I have never had quiche as freaking amazing as Tartine's. Thanks for the secret ingredient BUT the directions call for milk and you left out the milk quantity! Please post so I can make this immediately. I am out of town.

Anne, yikes! Thanks for telling me. It's now added. Thanks. ~c

Carla, you really should open a restaurant.

Tracy,
That's a great idea. My menu will be a "best of". i'll get recipes off the internet of the best dishes from the best restaurants. Under each dish will be a recommmendation for a wine pairing and the restaurant that the recipe came from. I love it!
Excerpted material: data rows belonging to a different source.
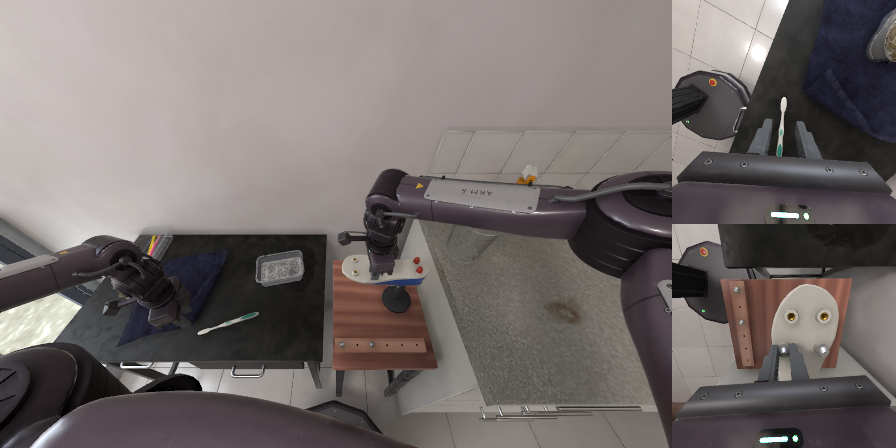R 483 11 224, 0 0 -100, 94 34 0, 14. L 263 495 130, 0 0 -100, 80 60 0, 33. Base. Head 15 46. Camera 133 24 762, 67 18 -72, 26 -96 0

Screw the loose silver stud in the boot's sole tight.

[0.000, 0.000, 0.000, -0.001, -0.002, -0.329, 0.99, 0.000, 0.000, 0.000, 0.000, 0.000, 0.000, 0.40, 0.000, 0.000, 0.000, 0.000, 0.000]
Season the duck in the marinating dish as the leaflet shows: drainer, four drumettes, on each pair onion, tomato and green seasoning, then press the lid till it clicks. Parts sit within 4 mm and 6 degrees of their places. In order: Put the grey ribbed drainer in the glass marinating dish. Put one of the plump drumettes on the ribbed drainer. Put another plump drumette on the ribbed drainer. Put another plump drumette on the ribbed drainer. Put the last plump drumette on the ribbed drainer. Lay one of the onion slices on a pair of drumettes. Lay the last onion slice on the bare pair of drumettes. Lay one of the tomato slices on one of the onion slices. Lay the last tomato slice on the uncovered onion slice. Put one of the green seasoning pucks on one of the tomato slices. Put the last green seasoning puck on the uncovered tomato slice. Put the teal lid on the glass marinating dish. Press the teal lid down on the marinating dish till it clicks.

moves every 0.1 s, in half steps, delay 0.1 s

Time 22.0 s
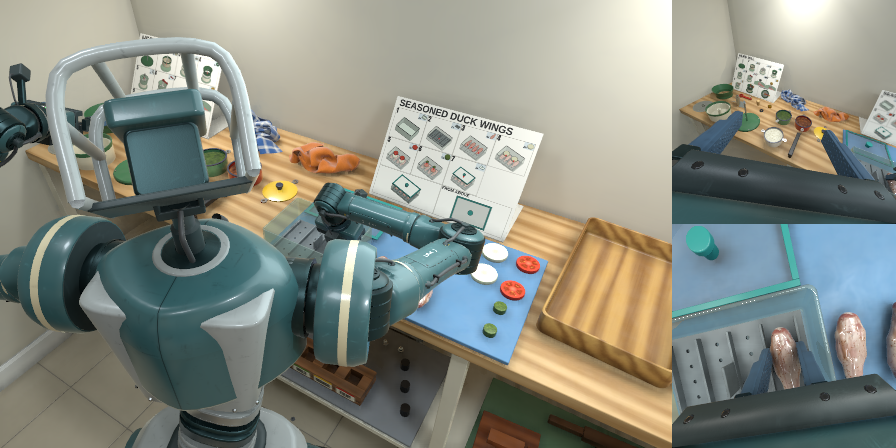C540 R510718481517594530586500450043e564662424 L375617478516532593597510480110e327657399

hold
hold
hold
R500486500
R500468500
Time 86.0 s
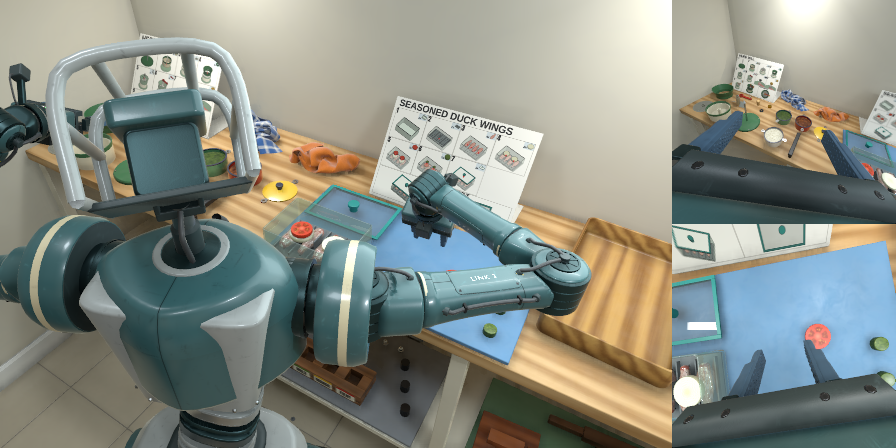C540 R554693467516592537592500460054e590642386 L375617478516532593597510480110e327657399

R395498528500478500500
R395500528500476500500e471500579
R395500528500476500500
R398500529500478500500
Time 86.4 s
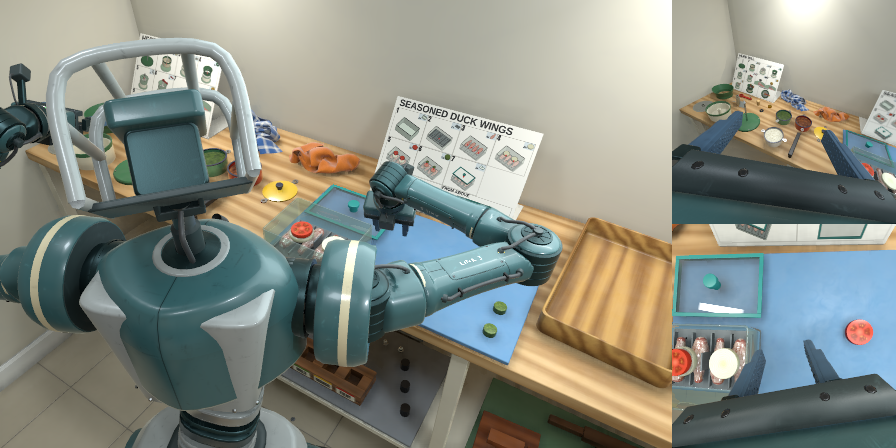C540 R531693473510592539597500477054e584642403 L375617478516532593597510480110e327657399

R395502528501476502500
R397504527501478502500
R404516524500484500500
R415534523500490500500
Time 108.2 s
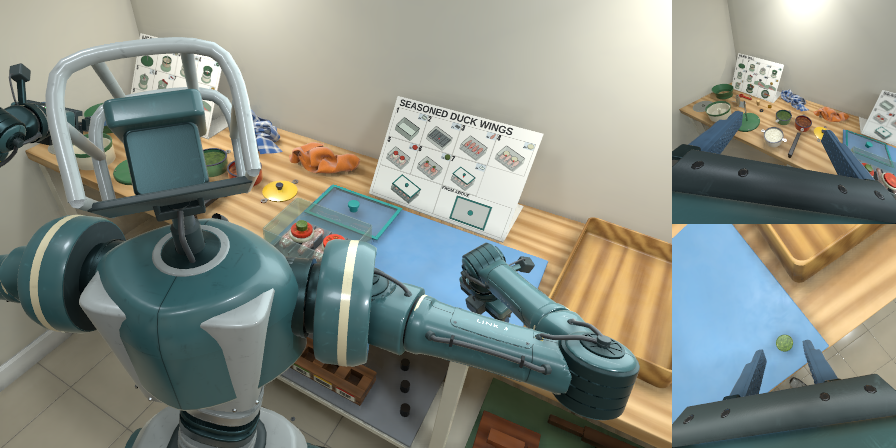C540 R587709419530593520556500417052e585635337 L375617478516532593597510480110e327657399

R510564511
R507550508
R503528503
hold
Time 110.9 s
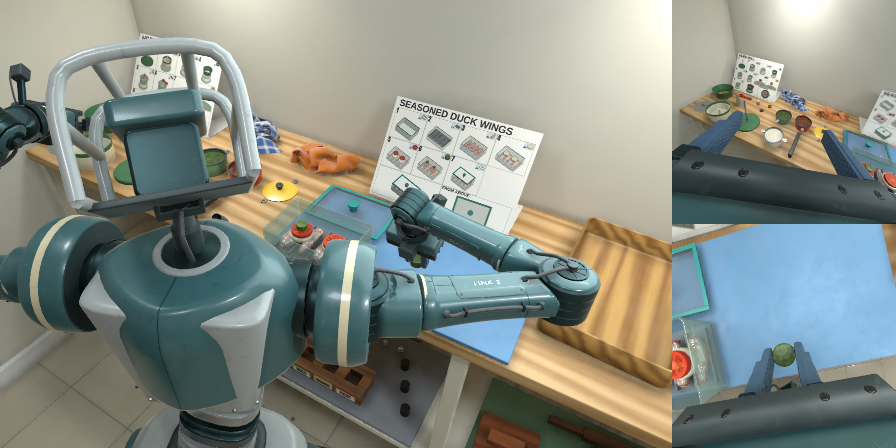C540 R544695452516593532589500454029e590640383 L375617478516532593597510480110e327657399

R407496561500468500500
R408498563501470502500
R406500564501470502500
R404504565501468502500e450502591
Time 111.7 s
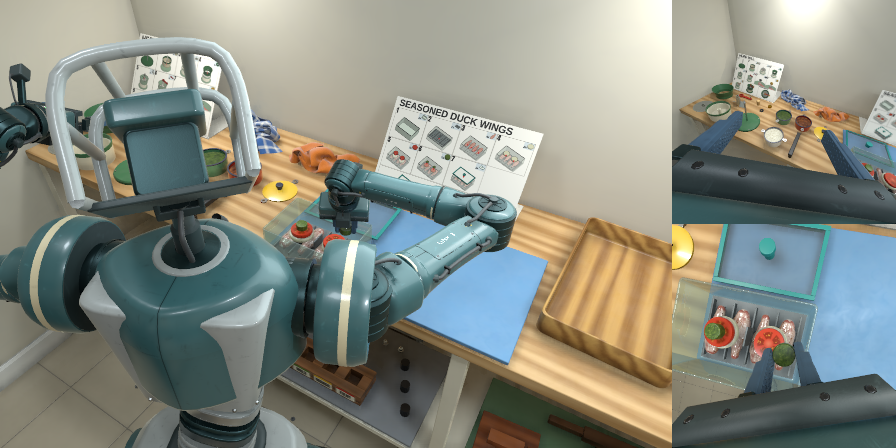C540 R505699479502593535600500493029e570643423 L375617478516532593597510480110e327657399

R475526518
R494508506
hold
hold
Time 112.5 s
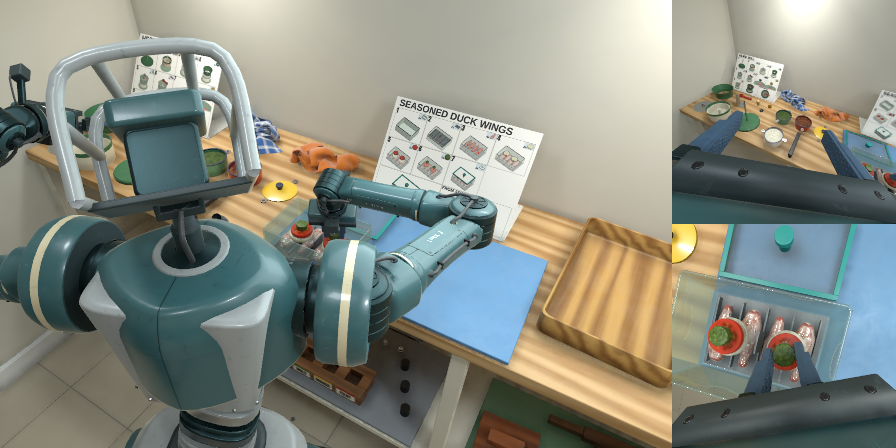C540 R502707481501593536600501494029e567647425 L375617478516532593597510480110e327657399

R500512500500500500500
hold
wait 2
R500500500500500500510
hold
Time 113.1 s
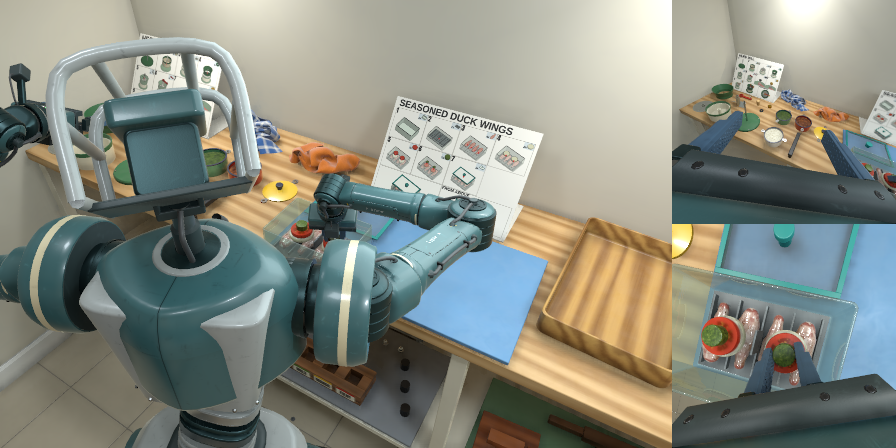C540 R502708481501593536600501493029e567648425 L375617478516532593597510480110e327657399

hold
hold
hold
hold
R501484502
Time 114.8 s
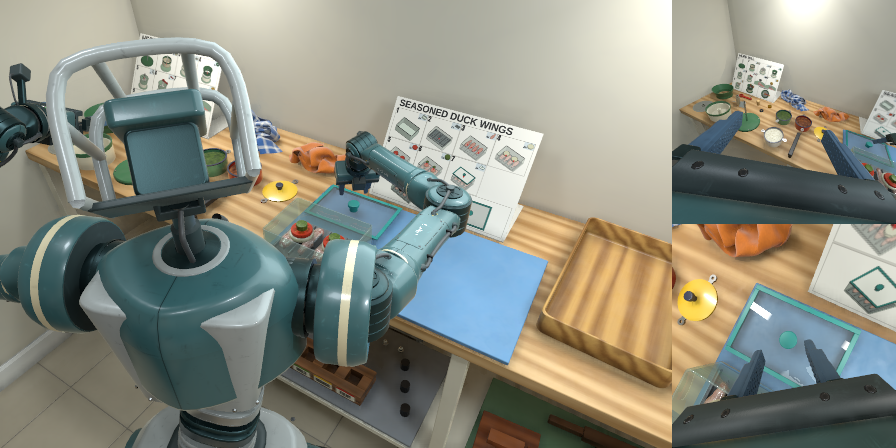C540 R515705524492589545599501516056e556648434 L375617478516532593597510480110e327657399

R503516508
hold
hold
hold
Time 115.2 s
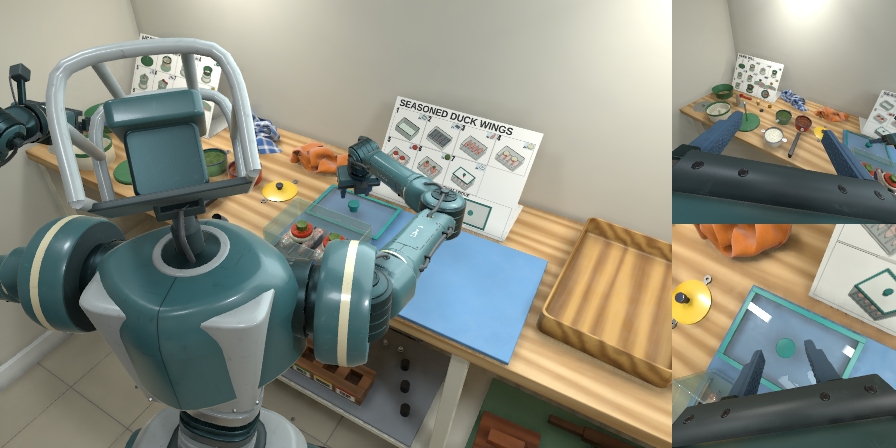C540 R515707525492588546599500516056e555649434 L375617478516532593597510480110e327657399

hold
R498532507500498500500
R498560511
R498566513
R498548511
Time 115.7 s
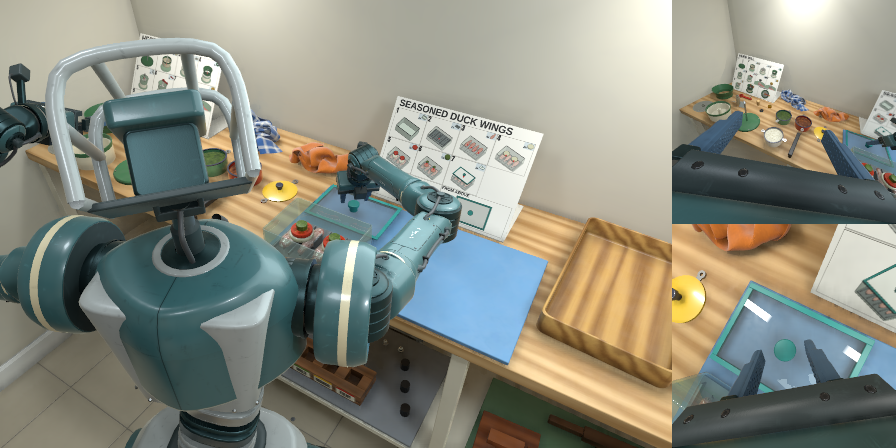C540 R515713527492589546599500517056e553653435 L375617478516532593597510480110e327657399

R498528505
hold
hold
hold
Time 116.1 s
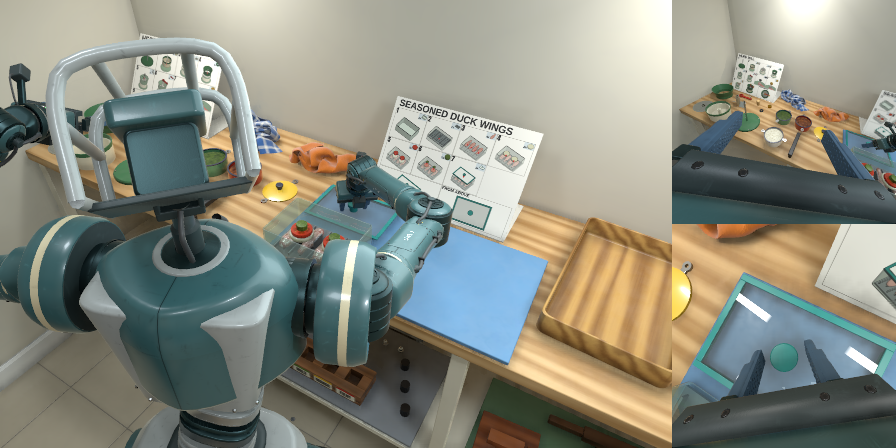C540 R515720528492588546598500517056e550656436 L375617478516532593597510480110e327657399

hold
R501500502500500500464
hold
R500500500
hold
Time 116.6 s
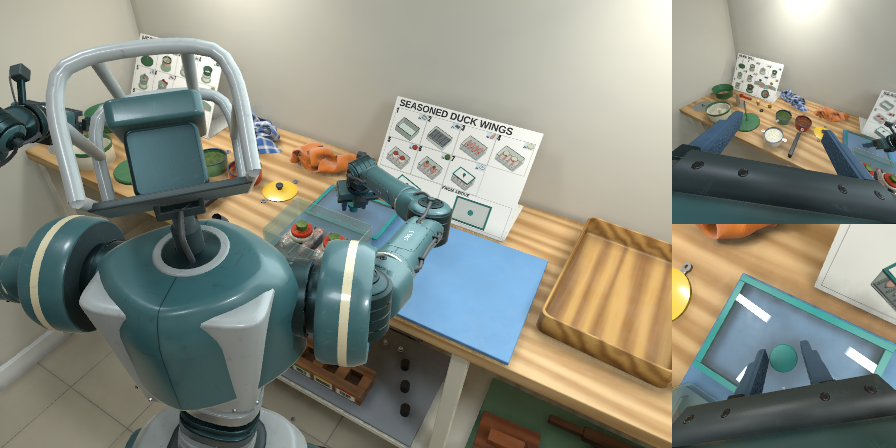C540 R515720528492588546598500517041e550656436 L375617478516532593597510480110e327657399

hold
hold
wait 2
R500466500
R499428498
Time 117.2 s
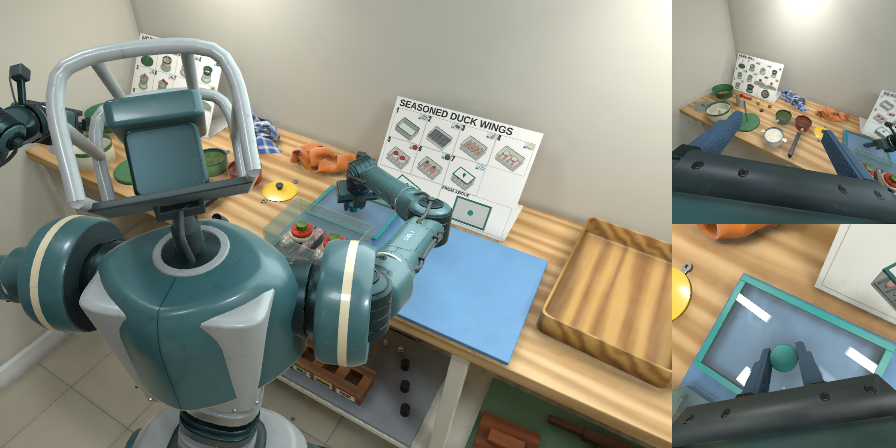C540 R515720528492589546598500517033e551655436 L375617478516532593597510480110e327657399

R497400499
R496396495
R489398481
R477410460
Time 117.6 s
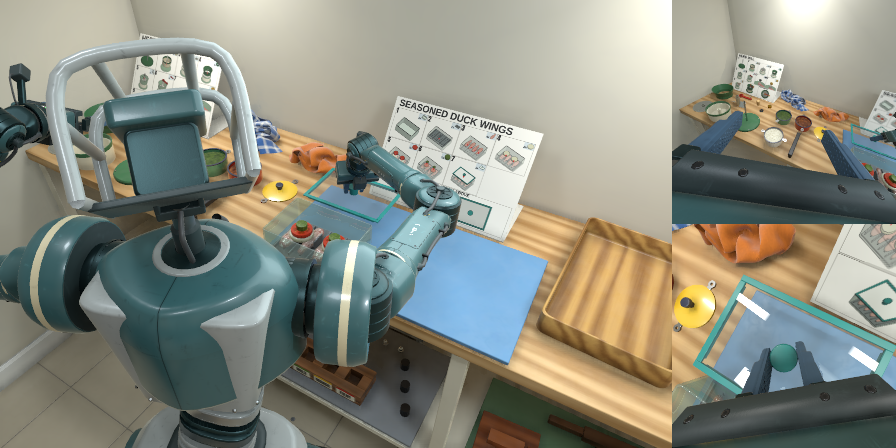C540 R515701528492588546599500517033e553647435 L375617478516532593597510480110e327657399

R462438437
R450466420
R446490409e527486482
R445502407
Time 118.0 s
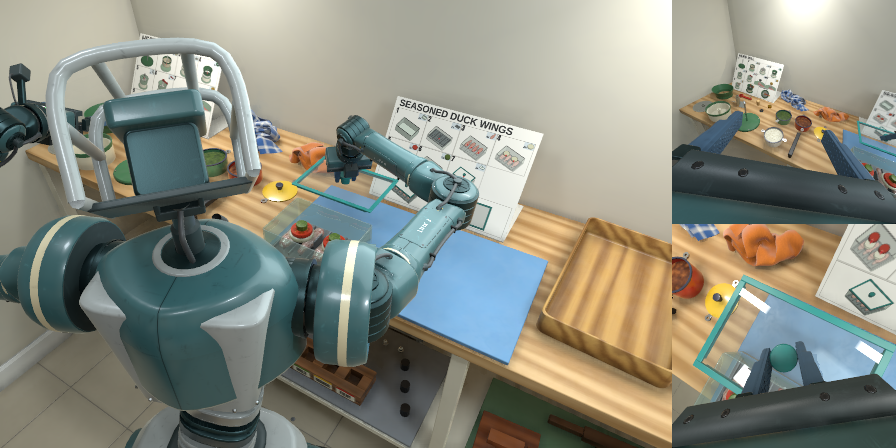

love 2 get a quiche recipe thanks a lot ...do u have more veggie on it

wHAT BRAND IS THE CREME FRAICHE? i THINK ITS NOT AVAILABLE IN MANILA. iS THERE A DIFFERENCE BETWEEN WHOLE MILK AND FULL CREAM MILK?

Ana, I use Cowgirl Creamery but the following brands are also available in our area: Vermont Butter and Cheese Company, Kendall Farms, Bellwether Farms in Sonoma, Alta Dena in Los Angeles. I believe that whole milk and full cream milk are one and the same.

For the lady in Manila, crème fraîche is very much like sour cream or labna. You can also use plain yogurt but it would not have as much fat as crème fraîche, so you would need to use 1/2 c milk and 1/2 c cream with the yogurt to make the recipe correctly.

Whole milk and full cream milk is the same.

The comments to this entry are closed.